I haven’t read this whole thread TLDR, but upgrading production (even non-prod) environments is a common problem. There are 2 major parts here of course. One is recycling your infrastructure components (EC2 instances and possibly other resources (such as your launch config) in your case) and the other is the applications deployed as containers across your cluster. The second of these is what your container management app is for and forms parts of the self-healing capability. So if a cluster host becomes unhealthy for whatever reason (including if you deliberately terminate it as part of a rolling upgrade) then the scheduler will spot that desired state is not maintained and start up some new ones on healthy hosts. If a host recycle is a planned event, you can control that process yourself, i.e de-register a node from the cluster, scheduler starts replacement containers on another node, infrastructure desired state is reconciled (ASG) so a new host appears, new host auto-registers to the cluster, de-registered node is terminated, wait until all replacement containers report as healthy… rinse and repeat for all other nodes in the cluster. There may be many reasons for replacing nodes like an upgrade to Docker but the process is the same regardless. BTW in-place upgrades are an anti-pattern IMO, so stick with immutable for your infrastructure in the same way you do for containers and you won’t go far wrong.

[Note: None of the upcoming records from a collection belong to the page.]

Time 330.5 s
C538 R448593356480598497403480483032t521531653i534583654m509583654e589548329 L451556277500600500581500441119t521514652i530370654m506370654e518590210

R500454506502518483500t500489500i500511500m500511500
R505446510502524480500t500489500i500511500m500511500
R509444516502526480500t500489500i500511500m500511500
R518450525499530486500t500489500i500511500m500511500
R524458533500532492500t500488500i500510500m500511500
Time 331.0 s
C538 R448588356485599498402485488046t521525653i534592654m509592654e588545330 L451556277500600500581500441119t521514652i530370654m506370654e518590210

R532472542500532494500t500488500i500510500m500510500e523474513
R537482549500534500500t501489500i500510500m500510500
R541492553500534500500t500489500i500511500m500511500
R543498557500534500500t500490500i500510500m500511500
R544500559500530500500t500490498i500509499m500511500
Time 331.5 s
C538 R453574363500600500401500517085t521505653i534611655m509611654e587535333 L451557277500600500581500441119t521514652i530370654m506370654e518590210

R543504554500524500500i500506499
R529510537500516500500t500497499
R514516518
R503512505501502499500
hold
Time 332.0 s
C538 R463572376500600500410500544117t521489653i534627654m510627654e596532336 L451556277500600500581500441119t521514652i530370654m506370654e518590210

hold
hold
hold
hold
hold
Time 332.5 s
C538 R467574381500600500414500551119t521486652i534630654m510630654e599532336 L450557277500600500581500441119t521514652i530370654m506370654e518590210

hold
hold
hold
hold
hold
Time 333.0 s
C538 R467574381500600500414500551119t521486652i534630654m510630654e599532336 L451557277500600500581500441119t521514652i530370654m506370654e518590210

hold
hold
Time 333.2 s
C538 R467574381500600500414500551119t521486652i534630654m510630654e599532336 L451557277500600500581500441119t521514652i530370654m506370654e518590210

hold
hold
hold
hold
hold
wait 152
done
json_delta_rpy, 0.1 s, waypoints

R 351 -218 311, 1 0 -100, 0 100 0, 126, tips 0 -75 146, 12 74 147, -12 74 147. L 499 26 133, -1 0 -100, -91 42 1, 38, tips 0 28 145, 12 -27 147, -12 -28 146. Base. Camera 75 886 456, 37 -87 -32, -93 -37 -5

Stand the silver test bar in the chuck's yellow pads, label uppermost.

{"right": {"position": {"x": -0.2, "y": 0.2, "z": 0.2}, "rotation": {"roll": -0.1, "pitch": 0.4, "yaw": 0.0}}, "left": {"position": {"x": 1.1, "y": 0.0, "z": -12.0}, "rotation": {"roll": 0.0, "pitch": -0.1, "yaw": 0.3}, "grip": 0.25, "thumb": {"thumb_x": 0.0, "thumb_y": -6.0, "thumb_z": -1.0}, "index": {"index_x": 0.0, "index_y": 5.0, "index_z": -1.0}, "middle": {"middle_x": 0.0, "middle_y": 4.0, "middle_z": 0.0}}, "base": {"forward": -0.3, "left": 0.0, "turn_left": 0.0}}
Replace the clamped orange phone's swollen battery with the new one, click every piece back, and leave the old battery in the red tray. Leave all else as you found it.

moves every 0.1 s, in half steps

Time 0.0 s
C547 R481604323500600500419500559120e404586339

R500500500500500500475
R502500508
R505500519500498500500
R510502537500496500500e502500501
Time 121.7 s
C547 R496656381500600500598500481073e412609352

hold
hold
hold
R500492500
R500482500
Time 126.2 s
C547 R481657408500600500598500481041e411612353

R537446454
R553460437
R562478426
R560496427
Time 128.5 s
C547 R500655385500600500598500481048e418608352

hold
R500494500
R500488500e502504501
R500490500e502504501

If the above is too risky for business acceptance or your have some oddities like your EFS mounts become corrupt or disappear, then you can always go for a more redundancy approach such as full-on blue/green and manage the DNS switch over (weighted draining or direst depending on whether you need to worry about in flight transactions or other conditions like that or not)
Just to update my progress… I decided that using blue-green deployment was the best scenario for us. Luckily our application (WordPress) didnt have much data; and we were able to tell our editors to not make any changes during the migration. Migrations (dev, test, then prod environments) went very smoothly.
Lessons learned
1.How long it takes to create a completely new environment. About 3 hours: multiple CFT stacks (D4AWS, multiple AWS resource stacks, CICD, monitoring, lambda, etc), creating/loading Docker data (secrets, config, volumes, scripts). I could script more to automate creation and reduce the time.
2.Docker Swarm 18.03 CE - ran into new problems, sigh. I noticed that the D4AWS DynamoDB table (primary_manager) value was changing weekly, switching between manager nodes (IP addresses). This should not be happening. I also found that the cloudstor plugin was disabling itself; so we lost connection to our EFS instances.
FYI - I’ve recommended to my management to migrate our environment from D4AWS to ECS/Fargate.